It’s been an interesting spring. We’ve had rain like I remember as a child, interspersed with hot and humid intervals. Nights have often been chilly, but generally frost-free, while the frosts we have had, have not been harsh. All-in-all it’s been blooming marvellous, for trees at least.

I’m looking across the track and up an old hedgerow and can see a profusion of green. Shrubs, bushes, and trees of every hue. Some blooming in colourful blossom, others dangling catkins, that sway in the breeze. One thing they all have in common, they’re having a fantastic start to the year.

I find trees wonderful and fascinating throughout the year, and throughout their lives. Intricate and diverse, their growth and habits are a topic, hobby, and subject all their own. In a broader context they interact with the environment well beyond the reach of their branches and roots.

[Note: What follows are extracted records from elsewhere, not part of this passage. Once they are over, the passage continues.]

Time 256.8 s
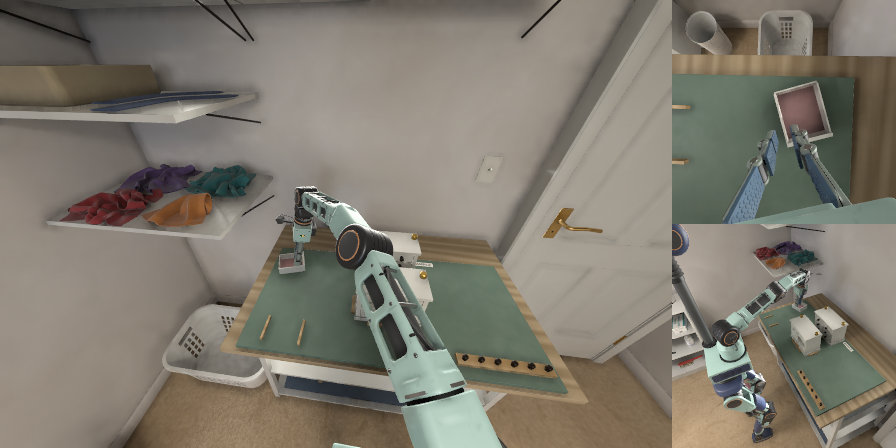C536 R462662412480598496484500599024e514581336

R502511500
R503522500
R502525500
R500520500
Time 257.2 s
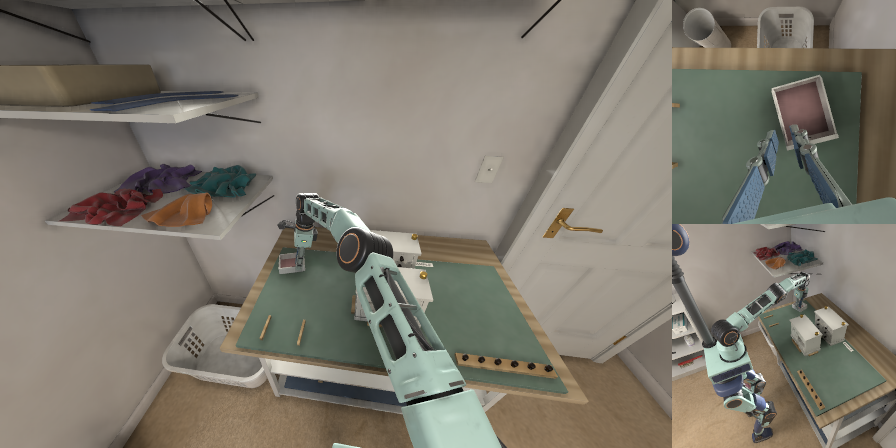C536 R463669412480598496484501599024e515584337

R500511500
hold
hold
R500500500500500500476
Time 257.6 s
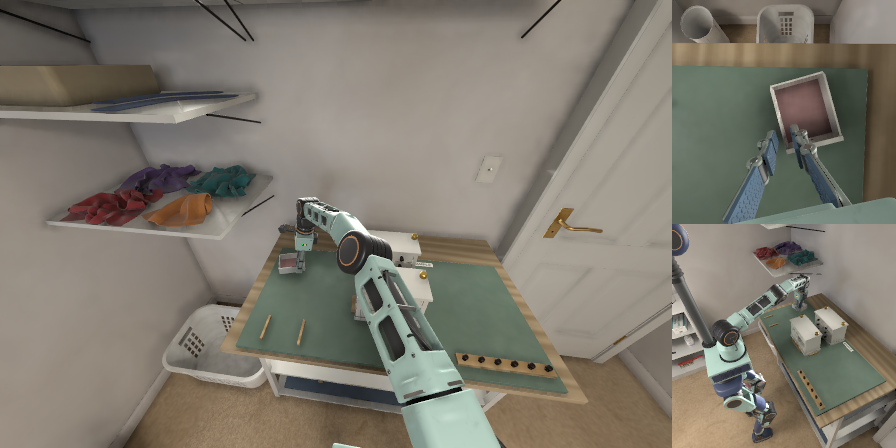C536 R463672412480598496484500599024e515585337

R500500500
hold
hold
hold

Goldfinch nesting with fledglings

Over millennia, trees and birds have evolved symbiotic relationships, independent of one another, but stronger still, when working together. During springtime trees attract a profusion of insects and caterpillars just as birds’ eggs start hatching. A pest to the tree, provides food for growing chicks, and both benefit. Then in the autumn they offer a richness of fruit and berries on which adult birds feed.

Plants were of course the first colonisers of earth, with the earliest trees appearing about 385 million years ago. Birds followed more recently about 60 million years ago, taking advantage of the benefits trees offered. Equally trees have had a long time to evolve to benefit from what birds have to offer them.

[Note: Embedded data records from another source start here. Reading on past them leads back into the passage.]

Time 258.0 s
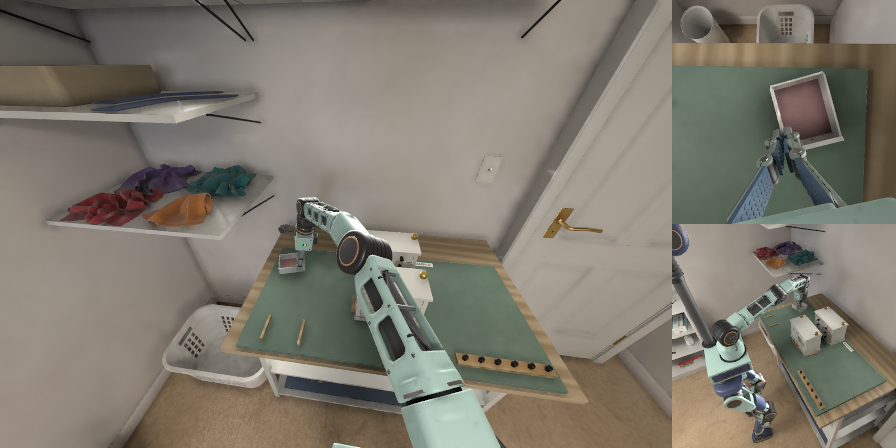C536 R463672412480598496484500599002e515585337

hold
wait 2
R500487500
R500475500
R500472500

The useful thing about birds is they can fly, far and wide. This is a terrific opportunity if you happen to be a stuck in the mud, long-lived tree, that doesn’t want competition from its own seeds germinating close by. But how to make use of birds? Well first you need to attract them. Then you need a way to make them pick up your seeds and carry them away.

Jay burying acorns

In springtime our trees burst into leaf and blossom attracting a myriad of insects that birds come to feed on. They also, as they mature, hollow out providing ample space for new homes to be made, along with boughs and tendril stems providing roosting and nesting opportunities. All tempting habitats to keep birds close by. This all benefits the birds, but come autumn, the trees turn the table to their advantage. Having attracted birds in spring, kept them close all summer, autumn is the time the relationship is reciprocated.

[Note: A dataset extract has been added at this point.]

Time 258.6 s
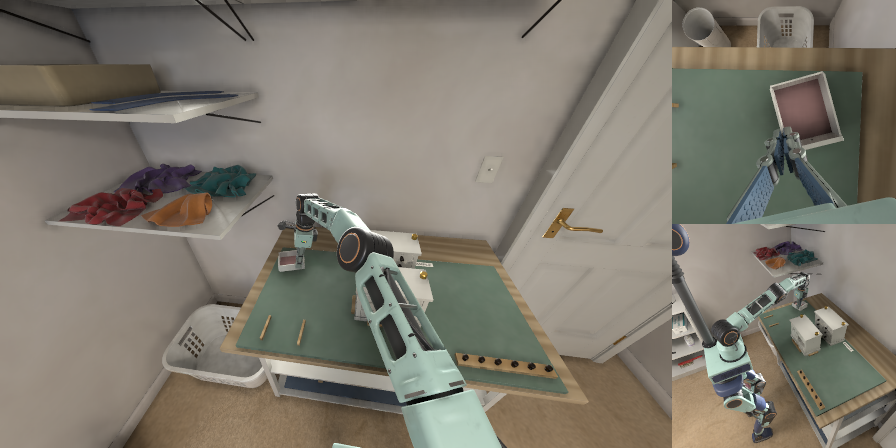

In autumn the breeding season concludes, and fledglings become independent, while their bruised and battered parents need a rest following the rigours of raising a family. It’s time to recuperate, as they need to moult their feathers and grow a new coat. Simultaneously they need to feed and get in tip top condition before winter closes in. Trees have evolved to use this to their advantage.

Blackbird eating berries

The nature of tree growth already provides perfect cover and safety for young, inexperienced birds and moulting adults alike. By evolving to add a feast of sweet, colourful, calorie rich fruit and nuts around their seeds, birds have all the food and cover they need, while flight is restricted. Our trees have learned to look after our raggedy moulting birds, feeding them richly in their time of need, and the birds in return carry tree seeds far and wide, dispersing them across the countryside.

There are many famous relationships between tree and bird, jays collecting and planting acorns, mistle thrush and mistletoe, waxwings and rowans, the list goes on. Countless trees and numerous species of birds sharing bounty and task for mutual benefit. Aren’t trees clever and wonderful.